Range Resources Corp. — a top producer in Pennsylvania — announced earlier this year that it would cut 8% of its workforce in the Midcontinent and the company has since closed its Oklahoma City office (see Shale Daily, Feb. 25). Magnum Hunter Resources Corp., which is transitioning to an Appalachian pure-play, has also relocated its corporate headquarters from Houston to Dallas (see Shale Daily, Aug. 11, 2014).

On Thursday, Consol Energy went further, saying they would speed-up a plan first announced last year to stop paying health benefits for more than 4,000 retirees.

“Given the sharp decline in the commodity price environment, we are taking steps to ensure that we keep the company lean and competitive during this challenging period,” said Consol spokesman Brian Aiello. “This and other recent decisions across every facet of the organization are difficult, but necessary as we adapt to challenges currently facing us in the marketplace, and in order to more closely align our business model with that of our peers.”

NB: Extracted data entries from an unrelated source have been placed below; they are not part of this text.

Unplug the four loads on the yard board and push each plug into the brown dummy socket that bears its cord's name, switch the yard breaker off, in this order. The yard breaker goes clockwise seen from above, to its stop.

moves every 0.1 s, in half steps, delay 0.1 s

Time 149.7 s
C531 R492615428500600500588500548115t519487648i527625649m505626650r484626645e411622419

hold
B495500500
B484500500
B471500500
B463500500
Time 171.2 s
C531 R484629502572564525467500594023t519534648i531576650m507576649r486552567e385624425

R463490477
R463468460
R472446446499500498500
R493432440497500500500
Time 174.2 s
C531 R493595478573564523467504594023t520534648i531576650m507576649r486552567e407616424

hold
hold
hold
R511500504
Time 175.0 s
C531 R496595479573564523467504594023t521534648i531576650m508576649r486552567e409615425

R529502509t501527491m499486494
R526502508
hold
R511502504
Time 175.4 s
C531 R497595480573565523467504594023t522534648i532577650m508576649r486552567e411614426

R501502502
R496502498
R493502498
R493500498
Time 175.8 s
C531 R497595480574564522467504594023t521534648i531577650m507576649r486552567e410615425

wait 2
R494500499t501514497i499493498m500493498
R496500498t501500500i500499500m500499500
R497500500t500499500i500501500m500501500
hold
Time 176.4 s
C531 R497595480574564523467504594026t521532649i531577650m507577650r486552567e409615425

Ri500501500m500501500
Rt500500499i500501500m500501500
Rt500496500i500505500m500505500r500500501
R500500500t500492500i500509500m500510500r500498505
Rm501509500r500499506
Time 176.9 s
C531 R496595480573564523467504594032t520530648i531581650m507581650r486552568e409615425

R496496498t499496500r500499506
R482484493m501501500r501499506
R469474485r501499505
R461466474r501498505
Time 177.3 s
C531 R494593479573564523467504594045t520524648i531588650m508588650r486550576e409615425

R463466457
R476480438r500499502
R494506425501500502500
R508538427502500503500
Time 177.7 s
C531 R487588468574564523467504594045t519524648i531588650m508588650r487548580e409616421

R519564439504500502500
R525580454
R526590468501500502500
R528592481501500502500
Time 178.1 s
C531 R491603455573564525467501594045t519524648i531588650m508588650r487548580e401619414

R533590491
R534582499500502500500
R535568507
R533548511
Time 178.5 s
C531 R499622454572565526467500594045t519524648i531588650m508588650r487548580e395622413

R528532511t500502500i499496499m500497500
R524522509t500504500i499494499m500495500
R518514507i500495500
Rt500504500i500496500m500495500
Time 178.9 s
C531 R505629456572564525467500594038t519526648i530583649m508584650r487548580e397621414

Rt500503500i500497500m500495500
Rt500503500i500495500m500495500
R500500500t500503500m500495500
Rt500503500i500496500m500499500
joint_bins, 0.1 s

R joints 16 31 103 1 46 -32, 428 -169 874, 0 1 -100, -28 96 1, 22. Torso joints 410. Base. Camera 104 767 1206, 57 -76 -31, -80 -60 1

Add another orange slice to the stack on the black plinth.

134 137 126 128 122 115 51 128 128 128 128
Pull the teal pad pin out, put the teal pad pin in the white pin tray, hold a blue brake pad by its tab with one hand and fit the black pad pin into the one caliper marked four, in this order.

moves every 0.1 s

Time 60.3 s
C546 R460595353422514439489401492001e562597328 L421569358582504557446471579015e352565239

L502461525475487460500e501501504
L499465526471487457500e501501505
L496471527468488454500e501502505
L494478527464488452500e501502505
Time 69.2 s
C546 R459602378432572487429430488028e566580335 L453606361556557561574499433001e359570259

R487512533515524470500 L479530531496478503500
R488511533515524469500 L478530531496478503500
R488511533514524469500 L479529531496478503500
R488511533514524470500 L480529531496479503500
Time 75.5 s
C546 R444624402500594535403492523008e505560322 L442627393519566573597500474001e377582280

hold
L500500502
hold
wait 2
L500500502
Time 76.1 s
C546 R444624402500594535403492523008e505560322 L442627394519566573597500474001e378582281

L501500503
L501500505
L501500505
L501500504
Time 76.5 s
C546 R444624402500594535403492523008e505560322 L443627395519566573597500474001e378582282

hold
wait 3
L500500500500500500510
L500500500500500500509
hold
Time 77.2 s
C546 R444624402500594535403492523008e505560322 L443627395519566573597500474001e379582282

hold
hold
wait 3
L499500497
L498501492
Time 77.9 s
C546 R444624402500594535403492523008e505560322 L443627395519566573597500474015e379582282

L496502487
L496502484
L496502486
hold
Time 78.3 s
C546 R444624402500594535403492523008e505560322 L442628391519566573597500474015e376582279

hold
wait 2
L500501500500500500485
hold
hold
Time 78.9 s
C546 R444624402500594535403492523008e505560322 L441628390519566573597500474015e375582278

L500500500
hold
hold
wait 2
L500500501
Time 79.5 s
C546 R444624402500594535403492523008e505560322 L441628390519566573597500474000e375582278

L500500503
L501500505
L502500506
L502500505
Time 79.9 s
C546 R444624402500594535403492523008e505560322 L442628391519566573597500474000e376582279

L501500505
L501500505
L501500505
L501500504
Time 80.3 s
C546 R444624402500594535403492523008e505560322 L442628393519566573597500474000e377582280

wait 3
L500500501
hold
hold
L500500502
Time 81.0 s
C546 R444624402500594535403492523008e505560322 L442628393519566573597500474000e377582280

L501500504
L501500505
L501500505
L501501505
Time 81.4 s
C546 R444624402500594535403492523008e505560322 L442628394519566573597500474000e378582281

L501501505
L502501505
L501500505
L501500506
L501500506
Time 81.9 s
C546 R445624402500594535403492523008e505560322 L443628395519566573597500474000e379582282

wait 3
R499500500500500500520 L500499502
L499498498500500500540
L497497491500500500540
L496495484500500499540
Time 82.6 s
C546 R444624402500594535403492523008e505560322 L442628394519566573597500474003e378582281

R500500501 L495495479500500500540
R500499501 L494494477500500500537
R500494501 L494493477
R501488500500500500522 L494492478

Several of the Appalachian Basin’s leading producers did not respond to inquiries about whether they plan to cut more jobs later in the year, with some saying only that their previously announced realignment plans have been completed.

Declines

On Thursday, the Energy Information Administration said 57 North American independent oil and gas producers represented in the Nasdaq’s Oil Service Sector Index experienced a collective year-over-year decline in first quarter net income of 574%, going from a profit of $2.9 billion last year to a loss of $13.9 billion this year.

According to state jobs data released Friday, on a seasonally adjusted basis, Pennsylvania’s mining and logging sector lost 1,400 jobs between November 2014 and May, even as the state’s civilian labor force grew considerably to more than 6.4 million during that time. The mining and logging category includes the oil and gas extraction sector, but not related activities such as pipeline construction or natural gas distribution, among others, Goulet said.

West Virginia also lost more than 1,000 jobs in its mining sector between November 2014 and April, while Ohio lost 800 jobs in the sector during the same period, according to seasonally adjusted federal data.

Rousu, the Susquehanna University economics professor, pointed to the change in Pennsylvania’s unemployment rate between April 2014 and May, which went from 6% to 5.4%. During that time, however, unemployment hit a seven-year low of 5% in December, just before companies in the Marcellus began to scale-back sharply in response to the commodity downturn.

“That very well could be from job losses in the natural gas industry,” he said of the slight increase from December to May. “It could be a part of that bump, it would coincide with the slide in oil and gas prices.”

Although December is a historically low month for unemployment with additional seasonal jobs, Rousu compared New Jersey’s current 6.5% unemployment rate with Pennsylvania’s to demonstrate the corollary between natural gas development and job growth over the last decade in the Keystone state.

“Pennsylvania’s [unemployment] rate has always been similar to New Jersey’s, if you look at historical side-by-side graphs, you’d see that,” he said. “But when natural gas development really started to take-off around 2009, the rate was a percent, a percent and a half lower than New Jersey’s and it’s been that way for the last seven years or so.

“Can we say for sure that all of that is because of the Marcellus — no — but most of it makes sense.”